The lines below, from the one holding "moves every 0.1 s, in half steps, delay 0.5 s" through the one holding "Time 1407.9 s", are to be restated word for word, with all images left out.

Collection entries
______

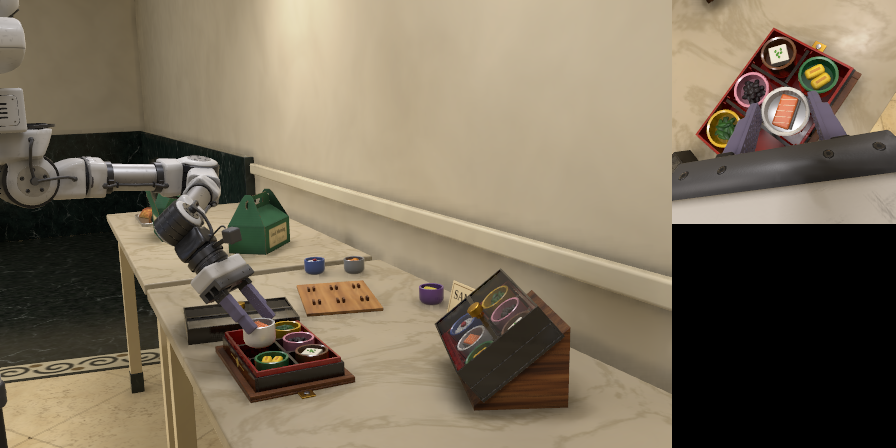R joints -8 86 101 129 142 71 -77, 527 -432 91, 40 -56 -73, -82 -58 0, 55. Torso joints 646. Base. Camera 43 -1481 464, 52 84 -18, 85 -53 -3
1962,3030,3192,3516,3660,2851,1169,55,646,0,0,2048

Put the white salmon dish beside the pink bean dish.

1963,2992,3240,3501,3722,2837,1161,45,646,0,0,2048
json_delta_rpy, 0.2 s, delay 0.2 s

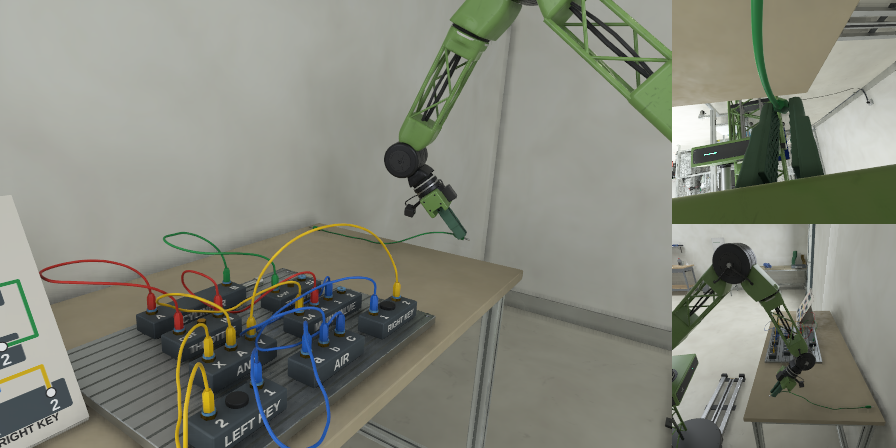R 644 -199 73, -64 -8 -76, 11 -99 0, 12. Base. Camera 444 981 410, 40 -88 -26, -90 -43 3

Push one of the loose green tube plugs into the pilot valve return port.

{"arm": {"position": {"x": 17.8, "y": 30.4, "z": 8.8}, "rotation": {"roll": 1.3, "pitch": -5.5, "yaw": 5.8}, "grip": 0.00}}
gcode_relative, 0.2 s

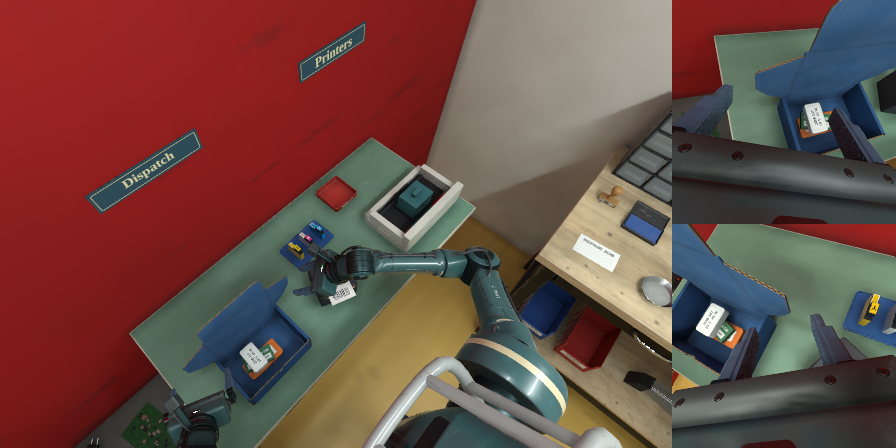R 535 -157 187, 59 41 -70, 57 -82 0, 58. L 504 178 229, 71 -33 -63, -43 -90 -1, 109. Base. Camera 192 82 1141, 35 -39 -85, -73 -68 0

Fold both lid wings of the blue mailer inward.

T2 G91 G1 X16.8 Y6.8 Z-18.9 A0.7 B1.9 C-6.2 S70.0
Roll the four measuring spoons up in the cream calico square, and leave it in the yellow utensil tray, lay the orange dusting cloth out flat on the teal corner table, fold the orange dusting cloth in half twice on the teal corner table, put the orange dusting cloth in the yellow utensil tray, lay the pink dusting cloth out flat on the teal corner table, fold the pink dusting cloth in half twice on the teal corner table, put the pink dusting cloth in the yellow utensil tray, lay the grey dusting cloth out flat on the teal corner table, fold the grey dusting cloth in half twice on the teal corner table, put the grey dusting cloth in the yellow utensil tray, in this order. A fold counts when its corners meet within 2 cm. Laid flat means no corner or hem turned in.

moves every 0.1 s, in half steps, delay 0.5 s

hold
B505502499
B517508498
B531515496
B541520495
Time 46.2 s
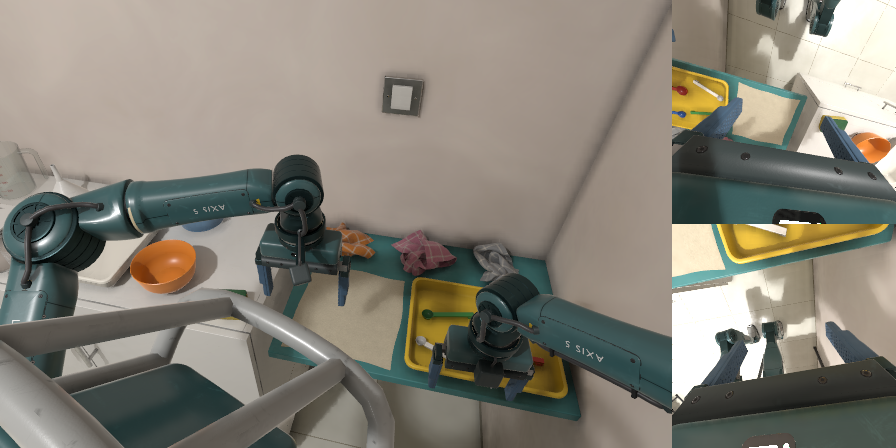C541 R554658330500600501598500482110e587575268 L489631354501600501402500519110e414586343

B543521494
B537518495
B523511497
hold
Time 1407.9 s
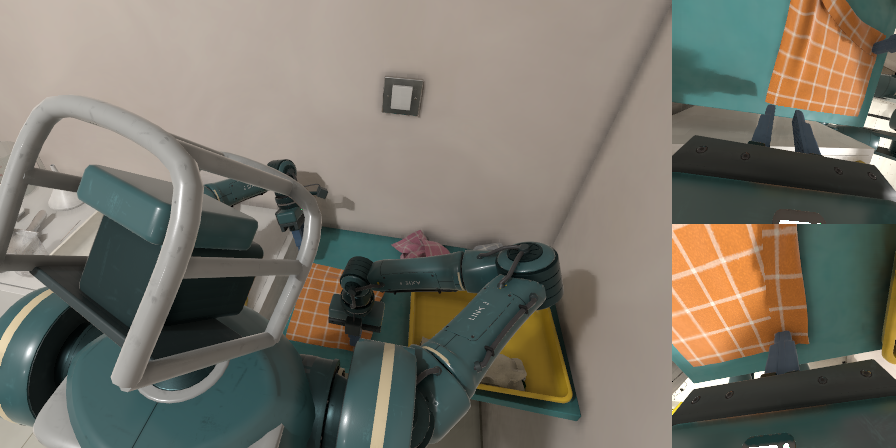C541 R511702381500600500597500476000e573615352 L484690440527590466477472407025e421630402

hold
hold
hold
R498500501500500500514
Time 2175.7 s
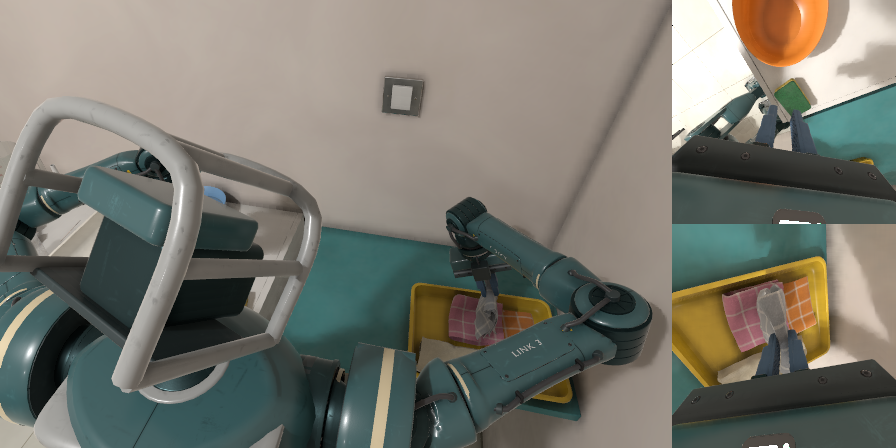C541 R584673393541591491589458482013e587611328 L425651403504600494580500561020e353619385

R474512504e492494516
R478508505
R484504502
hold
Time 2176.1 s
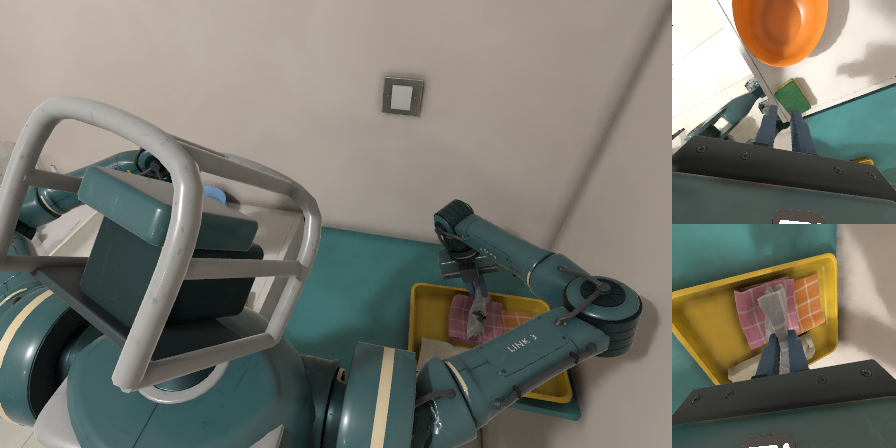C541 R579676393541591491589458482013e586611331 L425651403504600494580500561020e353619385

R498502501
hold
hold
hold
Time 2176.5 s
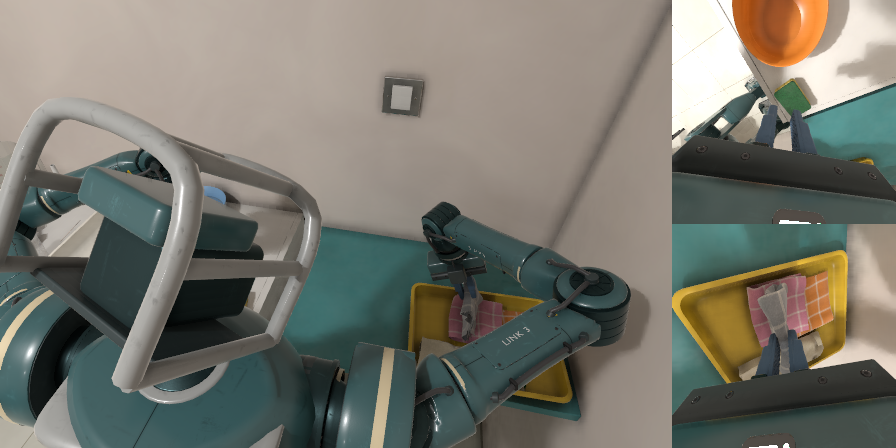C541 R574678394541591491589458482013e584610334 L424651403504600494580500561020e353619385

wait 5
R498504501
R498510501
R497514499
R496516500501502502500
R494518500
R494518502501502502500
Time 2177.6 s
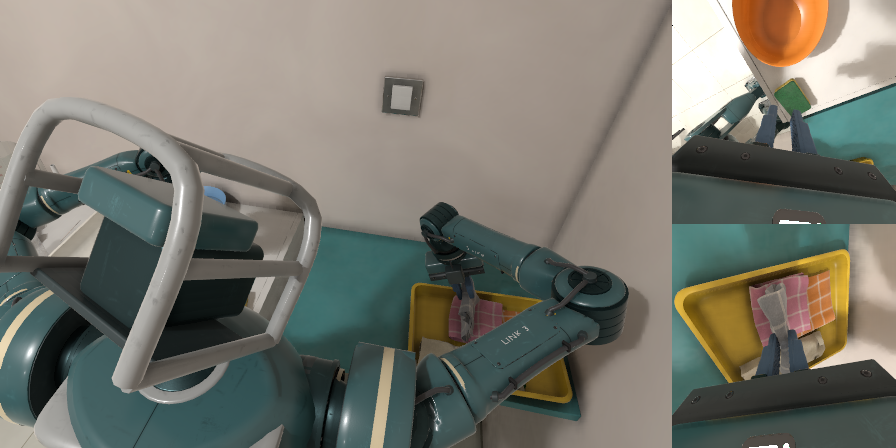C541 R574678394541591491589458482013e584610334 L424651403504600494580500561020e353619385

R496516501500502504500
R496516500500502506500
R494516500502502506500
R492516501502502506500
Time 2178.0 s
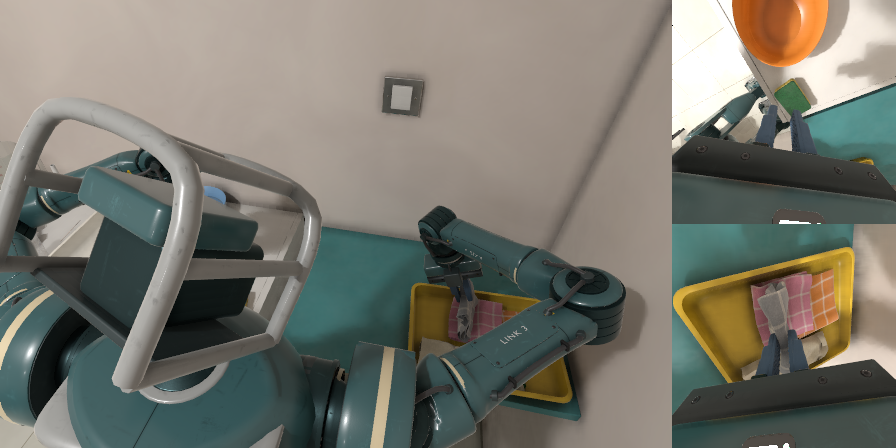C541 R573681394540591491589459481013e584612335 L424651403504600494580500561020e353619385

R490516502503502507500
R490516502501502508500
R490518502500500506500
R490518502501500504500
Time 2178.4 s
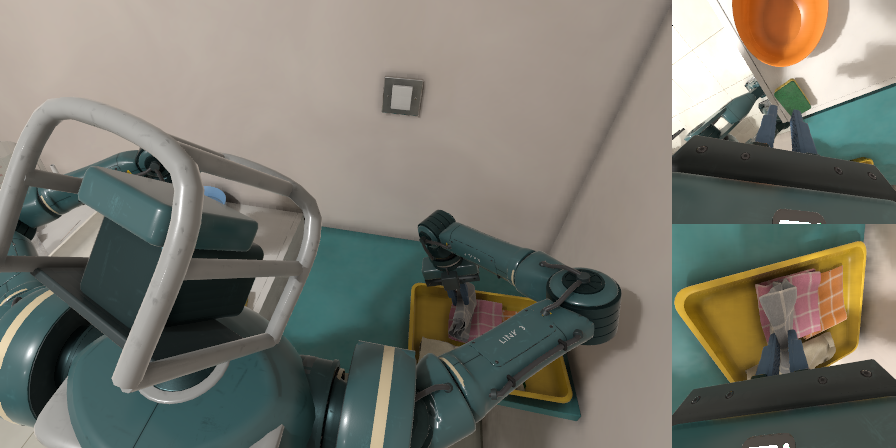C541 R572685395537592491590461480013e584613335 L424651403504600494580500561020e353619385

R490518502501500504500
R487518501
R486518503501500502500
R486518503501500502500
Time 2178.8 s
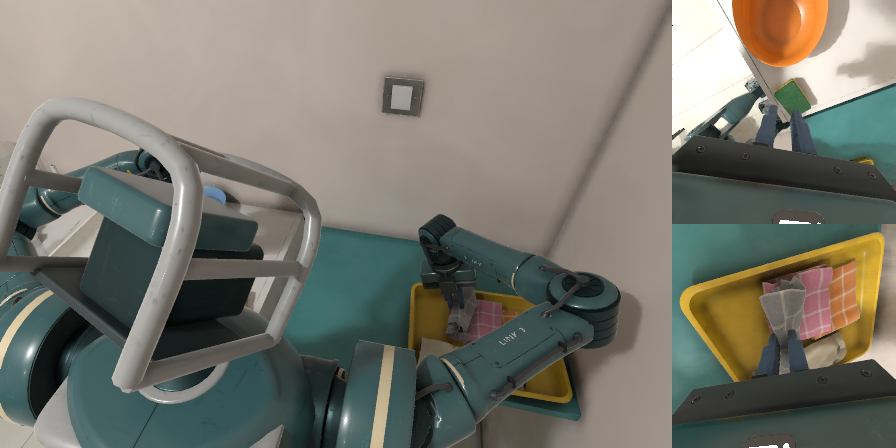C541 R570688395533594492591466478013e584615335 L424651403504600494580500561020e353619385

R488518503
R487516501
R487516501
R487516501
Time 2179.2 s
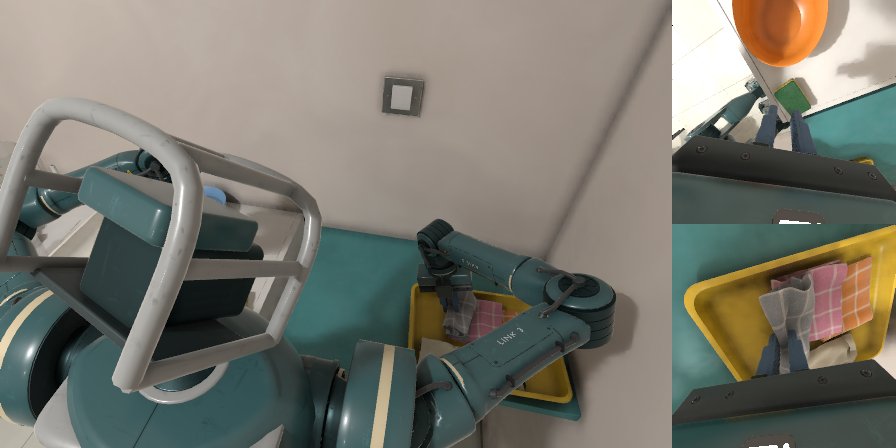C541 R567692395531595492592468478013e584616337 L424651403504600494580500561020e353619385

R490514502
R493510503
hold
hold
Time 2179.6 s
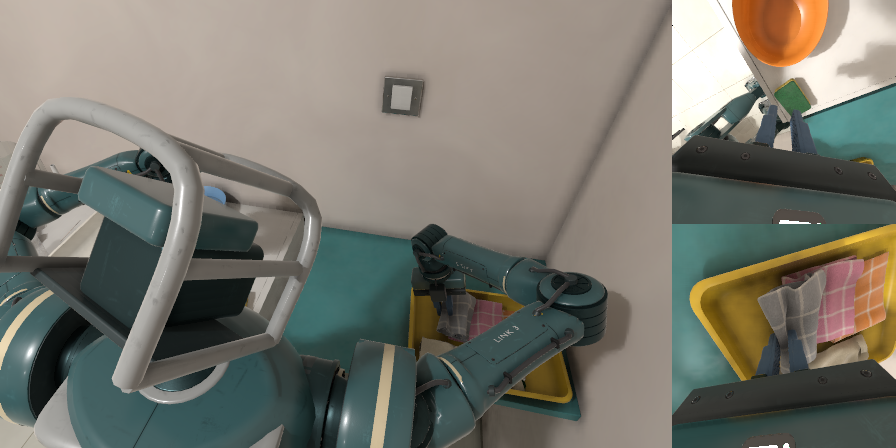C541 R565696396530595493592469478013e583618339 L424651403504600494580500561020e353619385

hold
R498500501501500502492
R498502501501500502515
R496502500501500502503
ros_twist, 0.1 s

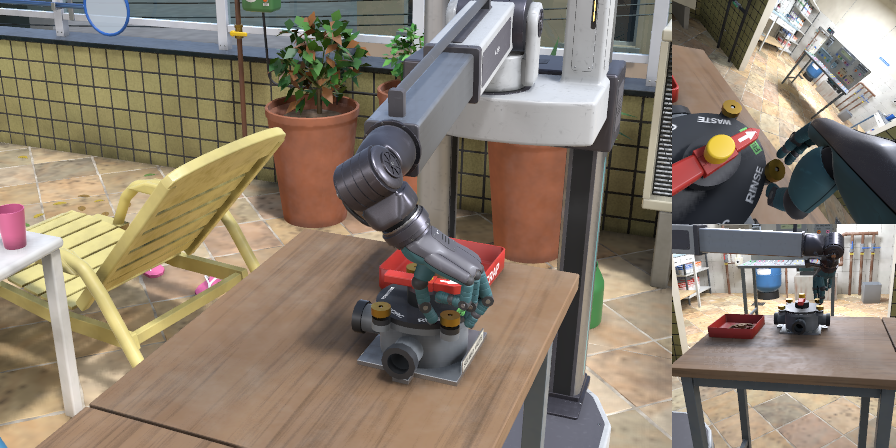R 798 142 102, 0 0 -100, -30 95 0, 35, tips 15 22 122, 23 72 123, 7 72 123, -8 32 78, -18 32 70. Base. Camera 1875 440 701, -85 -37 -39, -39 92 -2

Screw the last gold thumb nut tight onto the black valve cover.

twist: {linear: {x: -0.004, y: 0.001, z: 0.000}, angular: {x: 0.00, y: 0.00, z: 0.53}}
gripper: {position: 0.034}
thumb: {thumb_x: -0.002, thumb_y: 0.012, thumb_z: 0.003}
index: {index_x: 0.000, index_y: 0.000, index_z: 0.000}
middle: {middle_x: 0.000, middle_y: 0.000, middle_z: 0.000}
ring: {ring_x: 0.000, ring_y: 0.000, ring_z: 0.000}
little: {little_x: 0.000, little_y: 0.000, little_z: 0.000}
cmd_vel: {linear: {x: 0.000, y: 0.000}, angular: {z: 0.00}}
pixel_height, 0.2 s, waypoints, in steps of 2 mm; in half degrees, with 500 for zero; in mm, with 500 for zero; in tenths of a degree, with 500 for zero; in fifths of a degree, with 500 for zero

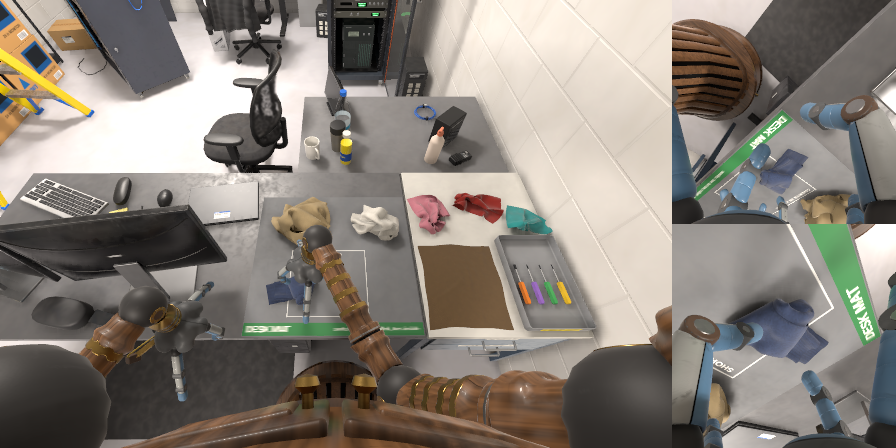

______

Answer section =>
moves every 0.1 s, in half steps, delay 0.5 s

hold
B505502499
B517508498
B531515496
B541520495
Time 46.2 s
C541 R554658330500600501598500482110e587575268 L489631354501600501402500519110e414586343

B543521494
B537518495
B523511497
hold
Time 1407.9 s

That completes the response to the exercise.